Others, like the Belgian astronomer D. Pourbaix (2002), have regularly refined
the precision of any new published orbital elements.
Scottish astronomer Robert T. A. Innes discovered Proxima
Centauri in 1915 by blinking photographic plates taken at different times
during a dedicated proper motion survey. This showed the large proper motion
and parallax of the star was similar in both size and direction to those of
Alpha Centauri AB, suggesting immediately it was part of the system and
slightly closer to Earth than Alpha Centauri AB. Lying 4.24 ly (1.30 pc) away,
Proxima Centauri is the nearest star to the Sun. All current derived distances
for the three stars are from the parallaxesobtained from the Hipparcos star
catalogue (HIP) and the Hubble Space Telescope.
Binary system
Apparent and true orbits of Alpha Centauri. The A component
is held stationary and the relative orbital motion of the B component is shown.
The apparent orbit (thin ellipse) is the shape of the orbit as seen by an
observer on Earth. The true orbit is the shape of the orbit viewed
perpendicular to the plane of the orbital motion. According to the radial
velocity vs. time the radial separation
of A and B along the line of sight had reached a maximum in 2007 with B being
behind A. The orbit is divided here into 80 points, each step refers to a
timestep of approx. 0.99888 years or 364.84 days.
With the orbital period of 79.91 years, the A and B
components of this binary star can approach each other to 11.2 AU (1.68 billion
km), or about the mean distance between the Sun and Saturn; and may recede as
far as 35.6 AU (5.33 billion km), approximately the distance from the Sun to
Pluto.
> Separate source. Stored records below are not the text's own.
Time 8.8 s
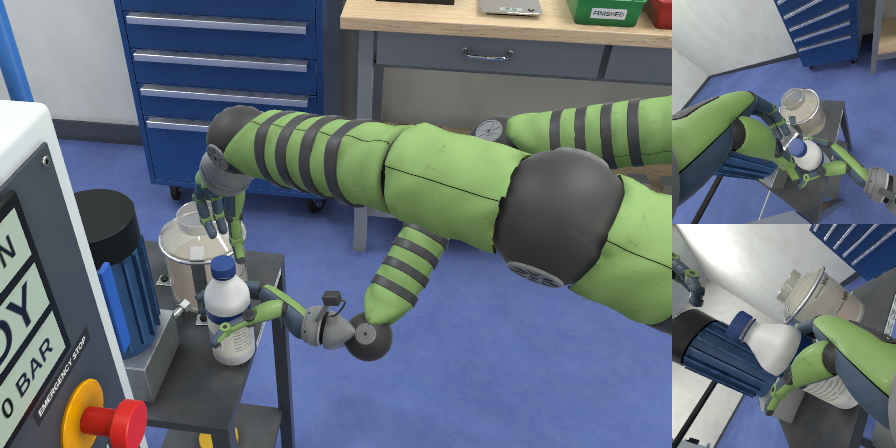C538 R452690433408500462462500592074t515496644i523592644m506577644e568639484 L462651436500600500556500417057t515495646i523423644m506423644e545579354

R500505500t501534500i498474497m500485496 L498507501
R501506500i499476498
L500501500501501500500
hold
This is a consequence of the binary's moderate orbital eccentricity e =
0.5179. From the orbital elements, the total mass of both stars is about 2.0 M☉—or twice that of the Sun. The average individual stellar masses are
1.09 M☉ and 0.90 M☉, respectively, though slightly higher
masses have been quoted in recent years, such as 1.14 M☉ and
0.92 M☉, or totalling 2.06 M☉. Alpha
Centauri A and B have absolute magnitudes of +4.38 and +5.71, respectively.
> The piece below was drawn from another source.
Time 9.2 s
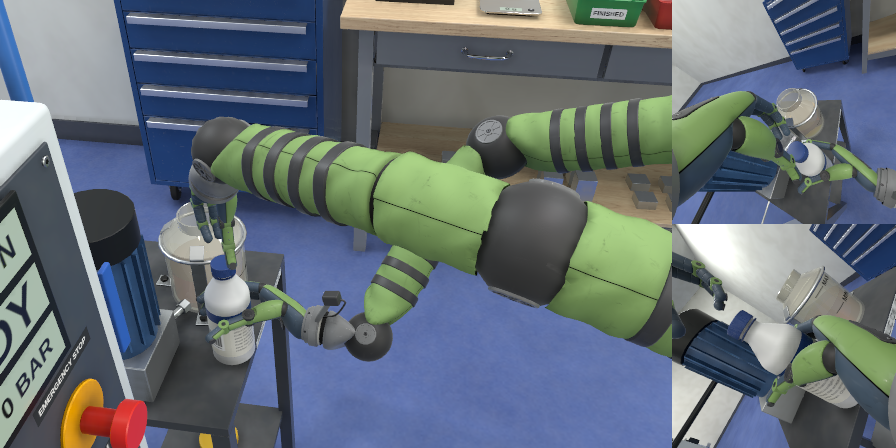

Stellar evolution theory implies both stars are slightly older than the Sun at
5 to 6 billion years, as derived by both mass and their spectral
characteristics.
Viewed from Earth, the apparent orbit of this binary star
means that its separation and position angle (PA) are in continuous change
throughout its projected orbit. Observed stellar positions in 2010 are
separated by 6.74 arcsecthrough the PA of 245.7°, reducing to 6.04 arcsec
through 251.8° in 2011. The closest recent approach was in February 2016, at
4.0 arcsec through 300°. The observed maximum separation of these stars is
about 22 arcsec, while the minimum distance is 1.7 arcsec. The widest
separation occurred during February 1976 and the next will be in January 2056.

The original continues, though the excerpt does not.